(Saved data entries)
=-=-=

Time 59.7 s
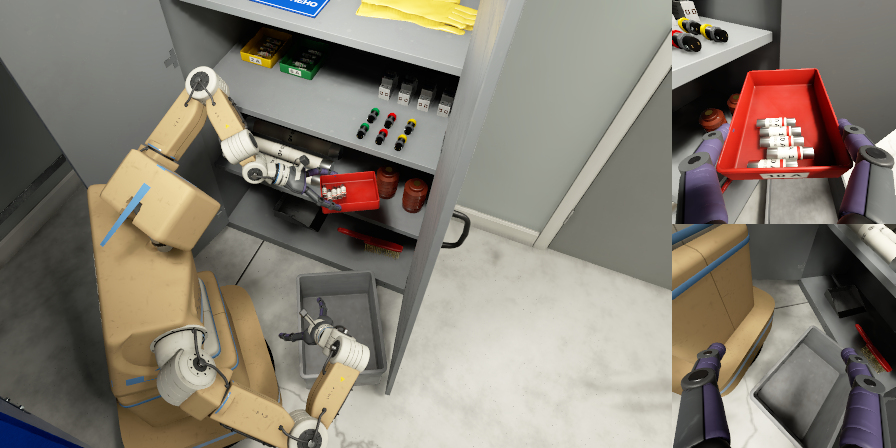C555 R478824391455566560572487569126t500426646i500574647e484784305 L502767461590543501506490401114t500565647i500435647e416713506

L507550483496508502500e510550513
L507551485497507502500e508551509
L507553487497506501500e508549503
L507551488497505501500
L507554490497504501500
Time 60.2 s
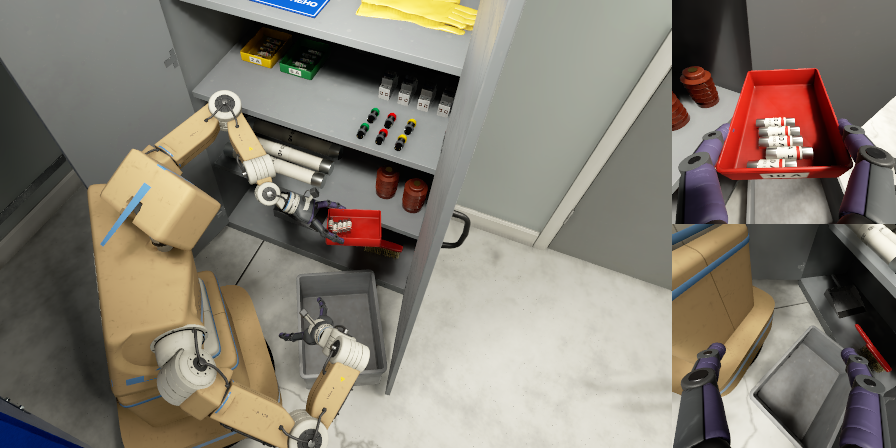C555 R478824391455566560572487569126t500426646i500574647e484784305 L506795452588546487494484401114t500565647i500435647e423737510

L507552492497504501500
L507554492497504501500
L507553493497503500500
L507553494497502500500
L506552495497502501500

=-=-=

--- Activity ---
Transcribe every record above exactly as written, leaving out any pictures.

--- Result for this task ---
Time 59.7 s
C555 R478824391455566560572487569126t500426646i500574647e484784305 L502767461590543501506490401114t500565647i500435647e416713506

L507550483496508502500e510550513
L507551485497507502500e508551509
L507553487497506501500e508549503
L507551488497505501500
L507554490497504501500
Time 60.2 s
C555 R478824391455566560572487569126t500426646i500574647e484784305 L506795452588546487494484401114t500565647i500435647e423737510

L507552492497504501500
L507554492497504501500
L507553493497503500500
L507553494497502500500
L506552495497502501500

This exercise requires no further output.